桜木花道は高校からバスケットボールを始めたバスケ初心者。実力者に囲まれながら、中学時代にケンカで鍛えた運動神経とガッツで、めきめき成長していきます。

「目線」というのはつまり、ストーリー中に読者が知らないバスケのルールが出てきたら、桜木に「なにそれ?」と言わせると、他のバスケ部員が説明してくれる。知らない人物が出てきたら桜木に「お前誰?」的なことを言わせると、自己紹介か他己紹介をしてくれる。

他のキャラクター目線で展開する場面もあるけれど、基本的なストーリーは「バスケ初心者」としてこの物語に入ってきた桜木花道の目線で描かれます。だからバスケットボールに詳しくない読者でも、心理的ハードルを感じずに物語に入り込むことができるわけです。

もう1つ例を挙げさせてもらうと、ハリーポッターシリーズも主人公の目線が「初心者目線」になっている作品です。「マグル(魔法使いではない人のこと)」に育てられ、自分が魔法使いだと知らずに生きてきた主人公、ハリー・ポッター。

魔法使いの世界に足を踏み入れた彼の眼には、見るものすべてが不思議で、新鮮なものとして映ります。杖を一振りするだけで物を移動できることも、チョコレートのカエルが逃げ出してしまうことも、新聞の紙面に載った人の写真が動いたりしゃべったりすることも。

それは読者も同じ。ハリー・ポッターは、魔法使いの世界の「中の人」でありながら、魔法使いの世界の「外から来た人」であり、読者と魔法使いの世界を繋げる役割を果たしています。

「主人公をどう設定したら読者と一番近い目線にできるのか」「読者と近い目線を持った主人公をどう動かし、変化させていくか」というのは、物語と読者の結びつきを左右する、重要な要素なんだろうと思います。

音楽の話に戻りますが、私はアルバムの1曲目を、そのアルバムの主人公として聴いている節があります。1曲目で人柄や容姿、仕草などの視覚情報を思い浮かべ、その主人公と一緒に、もしくはなりきって、1枚のアルバムを旅しに行くような感じ。

Nujabesのアルバムの中でいえば、私はこの主人公が一番好きです。いつも穏やかで、温かい笑顔を絶やさず、周りに人が集まってくる彼。生成り色のネルシャツとこげ茶のスラックスを着て、切りそろえた黒髪と丸メガネがよく似合う。1人窓辺でコーヒーを啜るときにだけ、孤独で寂しそうな顔をする。

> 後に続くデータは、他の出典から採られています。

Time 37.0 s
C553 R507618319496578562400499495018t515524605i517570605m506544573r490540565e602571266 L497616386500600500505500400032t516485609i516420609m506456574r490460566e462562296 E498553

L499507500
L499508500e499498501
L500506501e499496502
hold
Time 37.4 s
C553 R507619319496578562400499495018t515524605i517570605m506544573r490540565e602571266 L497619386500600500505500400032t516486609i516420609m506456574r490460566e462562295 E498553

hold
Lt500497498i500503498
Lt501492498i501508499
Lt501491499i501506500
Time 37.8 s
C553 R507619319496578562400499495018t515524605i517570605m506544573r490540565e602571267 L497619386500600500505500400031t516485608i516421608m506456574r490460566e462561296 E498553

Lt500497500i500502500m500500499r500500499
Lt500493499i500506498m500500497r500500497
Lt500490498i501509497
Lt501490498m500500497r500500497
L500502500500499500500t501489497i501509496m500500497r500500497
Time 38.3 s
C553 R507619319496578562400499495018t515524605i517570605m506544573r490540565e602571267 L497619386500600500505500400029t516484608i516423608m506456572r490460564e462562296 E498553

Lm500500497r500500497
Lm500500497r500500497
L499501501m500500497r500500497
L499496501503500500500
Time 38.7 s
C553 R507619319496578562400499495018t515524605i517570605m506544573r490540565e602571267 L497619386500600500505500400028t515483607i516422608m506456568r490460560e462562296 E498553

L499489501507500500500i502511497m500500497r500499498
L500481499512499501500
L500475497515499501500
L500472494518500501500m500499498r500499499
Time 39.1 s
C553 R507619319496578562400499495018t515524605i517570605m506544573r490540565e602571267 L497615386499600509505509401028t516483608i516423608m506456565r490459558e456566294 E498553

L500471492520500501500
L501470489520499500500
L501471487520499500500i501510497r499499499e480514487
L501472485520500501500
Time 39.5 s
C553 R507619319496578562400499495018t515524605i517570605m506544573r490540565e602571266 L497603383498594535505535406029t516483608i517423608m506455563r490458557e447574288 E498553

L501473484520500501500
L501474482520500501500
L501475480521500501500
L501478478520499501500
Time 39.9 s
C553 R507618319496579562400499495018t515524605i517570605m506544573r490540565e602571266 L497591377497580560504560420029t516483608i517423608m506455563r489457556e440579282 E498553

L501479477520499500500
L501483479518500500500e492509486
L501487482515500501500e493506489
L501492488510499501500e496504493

物語と呼ぶにはあまりに言語化されていない、脈絡のない世界かもしれない。ネルシャツの彼は、アルバムを聴く私の頭の中で、軽快に街を歩いたり、珍しく誰かとケンカをしたり、公園で踊ったり、夕方の土手でたそがれたり、慣れない街のバーでウイスキーをロックで飲んで、酔いつぶれて閉店時間に追い出されたり、地下鉄を帰り道と反対方向に乗ってみたりしています。